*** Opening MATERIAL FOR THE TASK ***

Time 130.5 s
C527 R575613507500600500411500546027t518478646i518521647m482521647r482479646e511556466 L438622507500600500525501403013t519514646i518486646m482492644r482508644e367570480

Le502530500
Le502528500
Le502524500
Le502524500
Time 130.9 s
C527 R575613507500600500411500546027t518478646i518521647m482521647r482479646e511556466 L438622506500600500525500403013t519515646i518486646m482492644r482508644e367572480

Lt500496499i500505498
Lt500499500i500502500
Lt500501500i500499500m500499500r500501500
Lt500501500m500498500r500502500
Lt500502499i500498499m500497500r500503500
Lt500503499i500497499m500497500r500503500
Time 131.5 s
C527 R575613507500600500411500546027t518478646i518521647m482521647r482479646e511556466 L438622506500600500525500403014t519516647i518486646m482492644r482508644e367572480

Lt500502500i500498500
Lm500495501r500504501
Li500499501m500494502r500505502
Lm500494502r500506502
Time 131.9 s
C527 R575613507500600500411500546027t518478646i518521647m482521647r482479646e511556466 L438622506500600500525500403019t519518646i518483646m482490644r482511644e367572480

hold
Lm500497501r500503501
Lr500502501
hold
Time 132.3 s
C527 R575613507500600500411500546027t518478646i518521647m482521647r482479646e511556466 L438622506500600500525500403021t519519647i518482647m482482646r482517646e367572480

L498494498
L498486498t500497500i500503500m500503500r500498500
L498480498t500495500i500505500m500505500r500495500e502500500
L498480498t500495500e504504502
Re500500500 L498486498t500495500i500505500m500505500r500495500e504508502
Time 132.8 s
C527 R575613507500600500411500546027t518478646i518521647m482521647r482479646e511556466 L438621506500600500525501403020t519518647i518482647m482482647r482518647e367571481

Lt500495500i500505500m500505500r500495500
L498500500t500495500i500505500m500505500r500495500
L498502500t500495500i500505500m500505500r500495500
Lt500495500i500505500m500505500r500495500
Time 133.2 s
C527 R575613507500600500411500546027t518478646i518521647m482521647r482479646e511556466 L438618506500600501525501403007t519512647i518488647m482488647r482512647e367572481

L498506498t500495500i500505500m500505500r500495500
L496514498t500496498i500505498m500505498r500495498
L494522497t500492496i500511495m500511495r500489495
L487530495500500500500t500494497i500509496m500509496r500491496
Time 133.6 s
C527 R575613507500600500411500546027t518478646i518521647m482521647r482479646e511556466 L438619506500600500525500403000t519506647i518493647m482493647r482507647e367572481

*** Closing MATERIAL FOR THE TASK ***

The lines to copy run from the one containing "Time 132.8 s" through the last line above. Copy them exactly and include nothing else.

Time 132.8 s
C527 R575613507500600500411500546027t518478646i518521647m482521647r482479646e511556466 L438621506500600500525501403020t519518647i518482647m482482647r482518647e367571481

Lt500495500i500505500m500505500r500495500
L498500500t500495500i500505500m500505500r500495500
L498502500t500495500i500505500m500505500r500495500
Lt500495500i500505500m500505500r500495500
Time 133.2 s
C527 R575613507500600500411500546027t518478646i518521647m482521647r482479646e511556466 L438618506500600501525501403007t519512647i518488647m482488647r482512647e367572481

L498506498t500495500i500505500m500505500r500495500
L496514498t500496498i500505498m500505498r500495498
L494522497t500492496i500511495m500511495r500489495
L487530495500500500500t500494497i500509496m500509496r500491496
Time 133.6 s
C527 R575613507500600500411500546027t518478646i518521647m482521647r482479646e511556466 L438619506500600500525500403000t519506647i518493647m482493647r482507647e367572481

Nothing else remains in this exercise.